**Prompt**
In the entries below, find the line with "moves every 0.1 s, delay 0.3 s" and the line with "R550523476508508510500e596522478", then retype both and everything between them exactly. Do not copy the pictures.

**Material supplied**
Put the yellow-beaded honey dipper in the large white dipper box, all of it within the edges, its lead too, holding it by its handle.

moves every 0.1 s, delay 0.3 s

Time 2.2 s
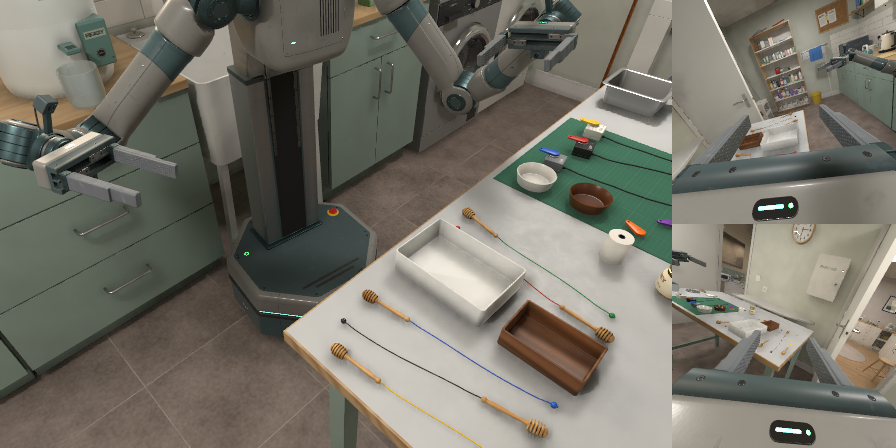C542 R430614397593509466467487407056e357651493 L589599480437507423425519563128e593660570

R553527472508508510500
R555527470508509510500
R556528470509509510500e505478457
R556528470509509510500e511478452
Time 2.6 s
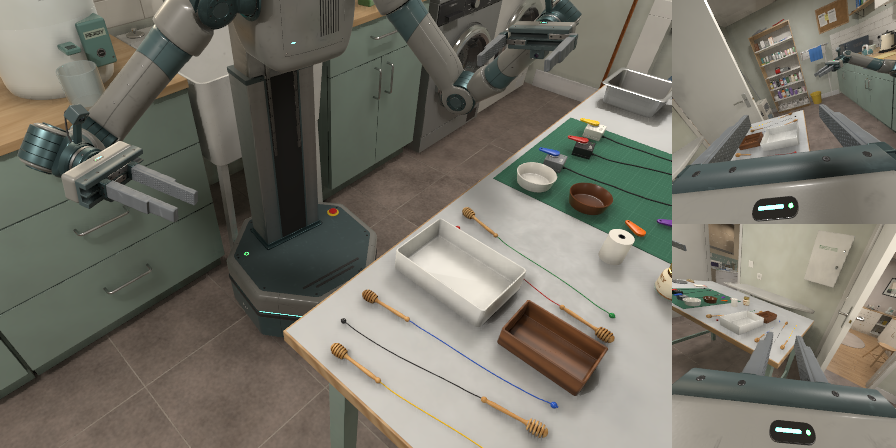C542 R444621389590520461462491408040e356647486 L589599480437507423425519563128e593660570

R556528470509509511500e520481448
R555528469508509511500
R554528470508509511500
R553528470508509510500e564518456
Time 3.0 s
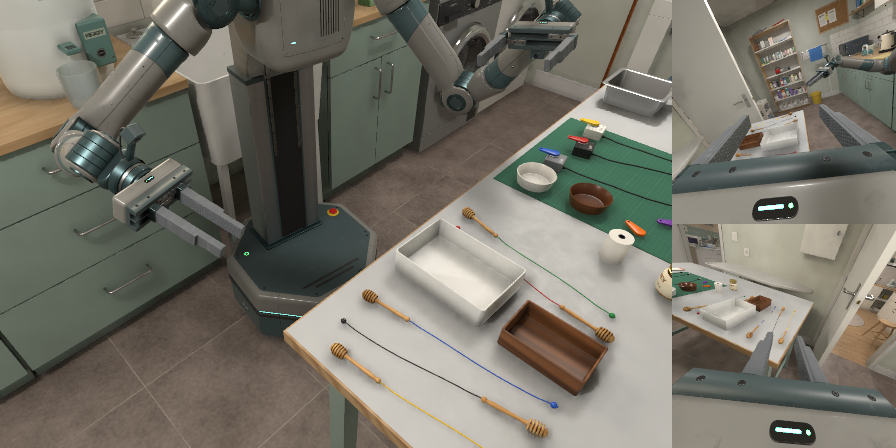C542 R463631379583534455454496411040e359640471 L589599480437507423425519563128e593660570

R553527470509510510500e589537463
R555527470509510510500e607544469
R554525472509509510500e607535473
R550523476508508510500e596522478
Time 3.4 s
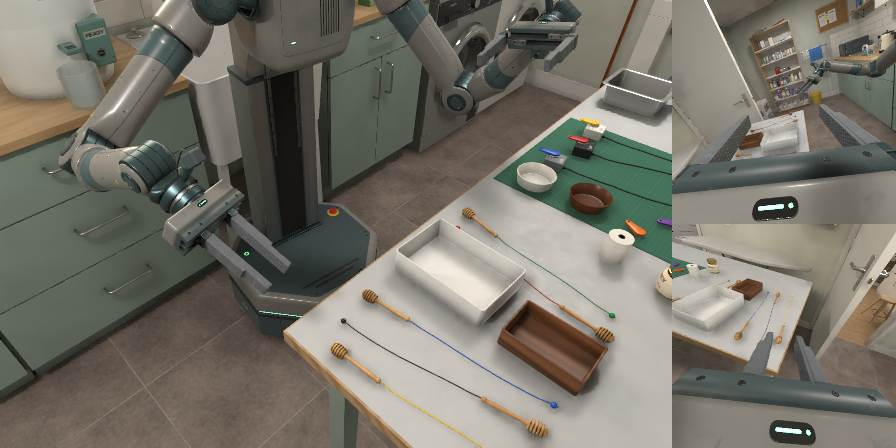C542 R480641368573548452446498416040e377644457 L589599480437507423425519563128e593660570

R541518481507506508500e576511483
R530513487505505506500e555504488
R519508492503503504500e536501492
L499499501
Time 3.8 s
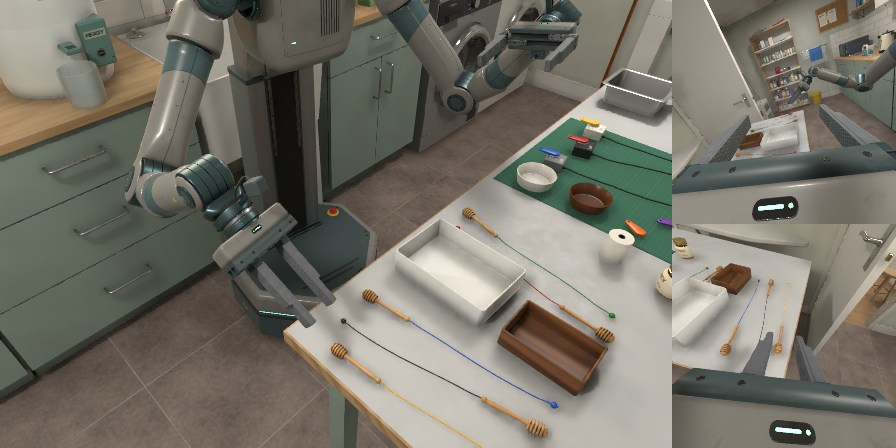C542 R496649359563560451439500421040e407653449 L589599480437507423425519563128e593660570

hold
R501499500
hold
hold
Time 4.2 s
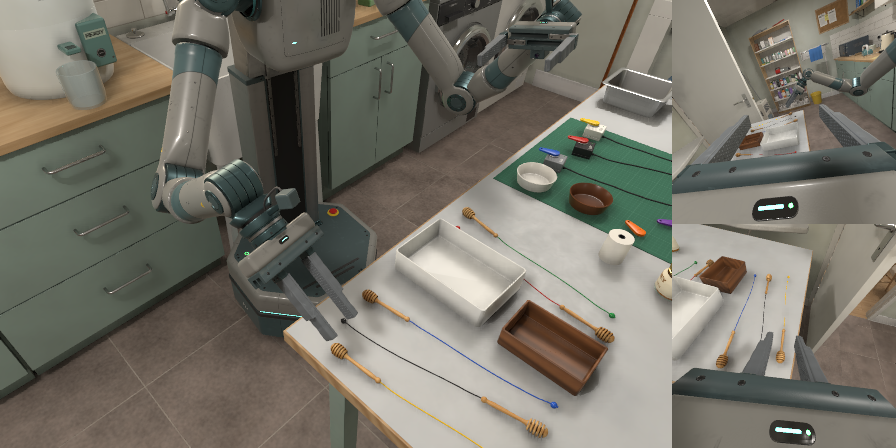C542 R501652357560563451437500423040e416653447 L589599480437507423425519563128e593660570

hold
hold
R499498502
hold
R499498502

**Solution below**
moves every 0.1 s, delay 0.3 s

Time 2.2 s
C542 R430614397593509466467487407056e357651493 L589599480437507423425519563128e593660570

R553527472508508510500
R555527470508509510500
R556528470509509510500e505478457
R556528470509509510500e511478452
Time 2.6 s
C542 R444621389590520461462491408040e356647486 L589599480437507423425519563128e593660570

R556528470509509511500e520481448
R555528469508509511500
R554528470508509511500
R553528470508509510500e564518456
Time 3.0 s
C542 R463631379583534455454496411040e359640471 L589599480437507423425519563128e593660570

R553527470509510510500e589537463
R555527470509510510500e607544469
R554525472509509510500e607535473
R550523476508508510500e596522478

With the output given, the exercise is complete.